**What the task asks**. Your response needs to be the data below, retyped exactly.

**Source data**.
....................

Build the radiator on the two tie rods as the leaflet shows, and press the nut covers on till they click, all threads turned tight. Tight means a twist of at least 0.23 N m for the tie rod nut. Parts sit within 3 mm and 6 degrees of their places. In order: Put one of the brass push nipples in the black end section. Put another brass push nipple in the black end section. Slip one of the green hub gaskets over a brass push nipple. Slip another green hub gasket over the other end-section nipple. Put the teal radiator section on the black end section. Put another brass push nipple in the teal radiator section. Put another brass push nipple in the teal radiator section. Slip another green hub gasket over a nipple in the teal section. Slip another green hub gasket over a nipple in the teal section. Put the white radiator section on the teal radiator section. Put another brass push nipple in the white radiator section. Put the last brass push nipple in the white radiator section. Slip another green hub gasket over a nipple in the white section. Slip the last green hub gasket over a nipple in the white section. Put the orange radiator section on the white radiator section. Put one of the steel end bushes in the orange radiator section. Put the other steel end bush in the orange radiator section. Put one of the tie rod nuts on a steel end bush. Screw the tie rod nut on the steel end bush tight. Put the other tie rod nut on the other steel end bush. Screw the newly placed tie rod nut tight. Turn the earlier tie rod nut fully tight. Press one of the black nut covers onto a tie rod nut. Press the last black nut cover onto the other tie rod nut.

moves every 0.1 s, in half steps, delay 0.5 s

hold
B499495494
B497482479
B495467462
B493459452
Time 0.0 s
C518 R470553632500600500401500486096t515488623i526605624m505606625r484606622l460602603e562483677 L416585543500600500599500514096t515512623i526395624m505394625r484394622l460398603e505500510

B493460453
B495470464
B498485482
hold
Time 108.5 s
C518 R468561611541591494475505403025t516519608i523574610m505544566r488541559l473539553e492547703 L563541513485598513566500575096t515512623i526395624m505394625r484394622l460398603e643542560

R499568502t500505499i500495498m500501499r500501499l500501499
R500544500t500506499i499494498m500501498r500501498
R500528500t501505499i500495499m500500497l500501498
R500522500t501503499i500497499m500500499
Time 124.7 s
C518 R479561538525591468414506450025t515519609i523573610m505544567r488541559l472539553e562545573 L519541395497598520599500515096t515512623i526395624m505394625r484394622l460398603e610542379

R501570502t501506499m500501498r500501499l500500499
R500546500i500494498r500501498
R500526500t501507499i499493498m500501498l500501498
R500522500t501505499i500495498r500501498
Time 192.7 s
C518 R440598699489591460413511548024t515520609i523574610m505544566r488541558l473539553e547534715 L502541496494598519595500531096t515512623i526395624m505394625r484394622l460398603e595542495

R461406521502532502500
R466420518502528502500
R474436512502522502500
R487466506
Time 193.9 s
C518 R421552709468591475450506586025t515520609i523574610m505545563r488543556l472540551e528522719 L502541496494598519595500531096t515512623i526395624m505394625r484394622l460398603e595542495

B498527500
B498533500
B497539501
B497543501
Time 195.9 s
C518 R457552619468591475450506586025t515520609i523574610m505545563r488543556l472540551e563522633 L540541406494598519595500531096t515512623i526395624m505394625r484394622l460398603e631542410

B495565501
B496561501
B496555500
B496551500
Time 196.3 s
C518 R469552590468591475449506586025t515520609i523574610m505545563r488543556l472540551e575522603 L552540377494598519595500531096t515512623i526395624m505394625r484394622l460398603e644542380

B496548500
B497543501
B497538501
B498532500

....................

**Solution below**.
Build the radiator on the two tie rods as the leaflet shows, and press the nut covers on till they click, all threads turned tight. Tight means a twist of at least 0.23 N m for the tie rod nut. Parts sit within 3 mm and 6 degrees of their places. In order: Put one of the brass push nipples in the black end section. Put another brass push nipple in the black end section. Slip one of the green hub gaskets over a brass push nipple. Slip another green hub gasket over the other end-section nipple. Put the teal radiator section on the black end section. Put another brass push nipple in the teal radiator section. Put another brass push nipple in the teal radiator section. Slip another green hub gasket over a nipple in the teal section. Slip another green hub gasket over a nipple in the teal section. Put the white radiator section on the teal radiator section. Put another brass push nipple in the white radiator section. Put the last brass push nipple in the white radiator section. Slip another green hub gasket over a nipple in the white section. Slip the last green hub gasket over a nipple in the white section. Put the orange radiator section on the white radiator section. Put one of the steel end bushes in the orange radiator section. Put the other steel end bush in the orange radiator section. Put one of the tie rod nuts on a steel end bush. Screw the tie rod nut on the steel end bush tight. Put the other tie rod nut on the other steel end bush. Screw the newly placed tie rod nut tight. Turn the earlier tie rod nut fully tight. Press one of the black nut covers onto a tie rod nut. Press the last black nut cover onto the other tie rod nut.

moves every 0.1 s, in half steps, delay 0.5 s

hold
B499495494
B497482479
B495467462
B493459452
Time 0.0 s
C518 R470553632500600500401500486096t515488623i526605624m505606625r484606622l460602603e562483677 L416585543500600500599500514096t515512623i526395624m505394625r484394622l460398603e505500510

B493460453
B495470464
B498485482
hold
Time 108.5 s
C518 R468561611541591494475505403025t516519608i523574610m505544566r488541559l473539553e492547703 L563541513485598513566500575096t515512623i526395624m505394625r484394622l460398603e643542560

R499568502t500505499i500495498m500501499r500501499l500501499
R500544500t500506499i499494498m500501498r500501498
R500528500t501505499i500495499m500500497l500501498
R500522500t501503499i500497499m500500499
Time 124.7 s
C518 R479561538525591468414506450025t515519609i523573610m505544567r488541559l472539553e562545573 L519541395497598520599500515096t515512623i526395624m505394625r484394622l460398603e610542379

R501570502t501506499m500501498r500501499l500500499
R500546500i500494498r500501498
R500526500t501507499i499493498m500501498l500501498
R500522500t501505499i500495498r500501498
Time 192.7 s
C518 R440598699489591460413511548024t515520609i523574610m505544566r488541558l473539553e547534715 L502541496494598519595500531096t515512623i526395624m505394625r484394622l460398603e595542495

R461406521502532502500
R466420518502528502500
R474436512502522502500
R487466506
Time 193.9 s
C518 R421552709468591475450506586025t515520609i523574610m505545563r488543556l472540551e528522719 L502541496494598519595500531096t515512623i526395624m505394625r484394622l460398603e595542495

B498527500
B498533500
B497539501
B497543501
Time 195.9 s
C518 R457552619468591475450506586025t515520609i523574610m505545563r488543556l472540551e563522633 L540541406494598519595500531096t515512623i526395624m505394625r484394622l460398603e631542410

B495565501
B496561501
B496555500
B496551500
Time 196.3 s
C518 R469552590468591475449506586025t515520609i523574610m505545563r488543556l472540551e575522603 L552540377494598519595500531096t515512623i526395624m505394625r484394622l460398603e644542380

B496548500
B497543501
B497538501
B498532500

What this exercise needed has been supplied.